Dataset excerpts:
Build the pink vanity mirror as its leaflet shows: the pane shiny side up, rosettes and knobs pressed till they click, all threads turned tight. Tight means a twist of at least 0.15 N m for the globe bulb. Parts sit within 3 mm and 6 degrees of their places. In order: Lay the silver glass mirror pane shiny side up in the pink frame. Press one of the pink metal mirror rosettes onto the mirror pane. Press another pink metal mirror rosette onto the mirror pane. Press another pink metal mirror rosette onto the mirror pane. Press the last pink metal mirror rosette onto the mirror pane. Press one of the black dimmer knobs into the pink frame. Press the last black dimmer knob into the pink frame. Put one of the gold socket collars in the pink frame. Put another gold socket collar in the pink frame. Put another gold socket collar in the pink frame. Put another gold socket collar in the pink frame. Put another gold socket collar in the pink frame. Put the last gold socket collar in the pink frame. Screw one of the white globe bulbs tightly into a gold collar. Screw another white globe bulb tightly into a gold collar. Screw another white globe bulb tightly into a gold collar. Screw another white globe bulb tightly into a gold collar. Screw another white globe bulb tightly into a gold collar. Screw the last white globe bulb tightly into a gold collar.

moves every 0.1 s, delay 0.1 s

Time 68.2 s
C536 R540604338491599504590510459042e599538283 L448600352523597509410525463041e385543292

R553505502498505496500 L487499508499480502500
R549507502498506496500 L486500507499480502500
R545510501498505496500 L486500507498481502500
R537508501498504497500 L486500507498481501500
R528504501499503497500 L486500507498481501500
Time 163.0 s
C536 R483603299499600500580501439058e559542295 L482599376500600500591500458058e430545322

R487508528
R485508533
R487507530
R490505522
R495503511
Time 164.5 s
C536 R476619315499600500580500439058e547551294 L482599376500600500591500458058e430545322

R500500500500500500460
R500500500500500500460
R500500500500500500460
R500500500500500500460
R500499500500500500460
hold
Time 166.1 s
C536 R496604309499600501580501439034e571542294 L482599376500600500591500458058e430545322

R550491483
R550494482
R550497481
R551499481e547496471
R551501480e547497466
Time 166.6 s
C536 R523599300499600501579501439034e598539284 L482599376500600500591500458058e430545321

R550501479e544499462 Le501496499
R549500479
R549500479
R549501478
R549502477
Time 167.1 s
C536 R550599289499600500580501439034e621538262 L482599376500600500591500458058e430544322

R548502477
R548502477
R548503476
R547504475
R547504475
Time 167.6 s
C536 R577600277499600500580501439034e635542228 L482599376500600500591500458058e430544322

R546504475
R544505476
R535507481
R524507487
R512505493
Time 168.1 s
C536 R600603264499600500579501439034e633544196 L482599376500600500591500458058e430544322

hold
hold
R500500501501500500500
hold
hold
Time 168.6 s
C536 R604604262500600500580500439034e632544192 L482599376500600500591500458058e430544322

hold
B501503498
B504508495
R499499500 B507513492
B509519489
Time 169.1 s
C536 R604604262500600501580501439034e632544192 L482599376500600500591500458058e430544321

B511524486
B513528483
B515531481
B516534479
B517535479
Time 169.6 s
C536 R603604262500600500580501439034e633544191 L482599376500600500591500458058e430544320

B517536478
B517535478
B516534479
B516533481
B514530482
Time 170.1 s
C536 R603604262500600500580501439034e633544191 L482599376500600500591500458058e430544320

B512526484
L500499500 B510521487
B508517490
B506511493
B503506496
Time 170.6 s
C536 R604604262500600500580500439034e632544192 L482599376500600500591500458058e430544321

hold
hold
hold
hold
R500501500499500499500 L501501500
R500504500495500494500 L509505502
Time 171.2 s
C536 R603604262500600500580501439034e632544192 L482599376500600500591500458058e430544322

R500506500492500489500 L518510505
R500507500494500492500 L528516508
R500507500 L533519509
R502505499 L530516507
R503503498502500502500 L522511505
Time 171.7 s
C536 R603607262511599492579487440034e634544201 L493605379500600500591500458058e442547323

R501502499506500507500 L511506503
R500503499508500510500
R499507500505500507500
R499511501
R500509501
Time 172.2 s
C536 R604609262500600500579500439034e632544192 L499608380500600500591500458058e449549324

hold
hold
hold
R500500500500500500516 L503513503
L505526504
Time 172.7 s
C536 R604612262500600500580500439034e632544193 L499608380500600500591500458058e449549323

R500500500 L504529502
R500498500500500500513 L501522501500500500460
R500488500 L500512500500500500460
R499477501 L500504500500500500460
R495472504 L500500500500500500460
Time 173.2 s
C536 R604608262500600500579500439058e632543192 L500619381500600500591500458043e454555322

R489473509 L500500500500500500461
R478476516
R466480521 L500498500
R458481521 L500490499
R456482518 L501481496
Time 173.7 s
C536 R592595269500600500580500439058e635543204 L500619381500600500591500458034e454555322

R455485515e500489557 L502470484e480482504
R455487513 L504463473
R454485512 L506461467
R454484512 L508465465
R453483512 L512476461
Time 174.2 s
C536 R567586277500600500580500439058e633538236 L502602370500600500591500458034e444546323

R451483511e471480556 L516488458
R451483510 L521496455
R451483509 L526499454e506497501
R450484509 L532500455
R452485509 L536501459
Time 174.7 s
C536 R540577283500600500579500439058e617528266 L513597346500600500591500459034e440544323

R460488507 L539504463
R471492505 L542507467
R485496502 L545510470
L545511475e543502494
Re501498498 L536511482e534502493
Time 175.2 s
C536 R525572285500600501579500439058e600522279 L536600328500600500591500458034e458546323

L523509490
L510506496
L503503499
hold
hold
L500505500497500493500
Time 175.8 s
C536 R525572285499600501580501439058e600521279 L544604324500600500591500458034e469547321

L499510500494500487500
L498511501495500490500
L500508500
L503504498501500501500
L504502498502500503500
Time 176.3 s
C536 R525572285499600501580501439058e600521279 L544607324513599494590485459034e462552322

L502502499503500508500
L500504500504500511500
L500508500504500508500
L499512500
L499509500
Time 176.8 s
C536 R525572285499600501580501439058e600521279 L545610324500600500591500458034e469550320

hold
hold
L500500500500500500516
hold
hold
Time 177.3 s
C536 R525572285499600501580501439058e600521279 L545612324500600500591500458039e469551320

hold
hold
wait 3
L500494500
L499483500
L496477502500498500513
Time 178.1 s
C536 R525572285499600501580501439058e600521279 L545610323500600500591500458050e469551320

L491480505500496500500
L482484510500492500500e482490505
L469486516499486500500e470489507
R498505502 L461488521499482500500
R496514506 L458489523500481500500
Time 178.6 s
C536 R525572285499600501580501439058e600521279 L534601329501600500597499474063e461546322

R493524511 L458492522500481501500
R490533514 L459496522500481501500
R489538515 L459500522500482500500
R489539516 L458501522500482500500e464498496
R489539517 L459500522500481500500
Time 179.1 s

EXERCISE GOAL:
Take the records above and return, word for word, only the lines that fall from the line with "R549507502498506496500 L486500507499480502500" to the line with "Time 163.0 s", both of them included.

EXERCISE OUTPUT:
R549507502498506496500 L486500507499480502500
R545510501498505496500 L486500507498481502500
R537508501498504497500 L486500507498481501500
R528504501499503497500 L486500507498481501500
Time 163.0 s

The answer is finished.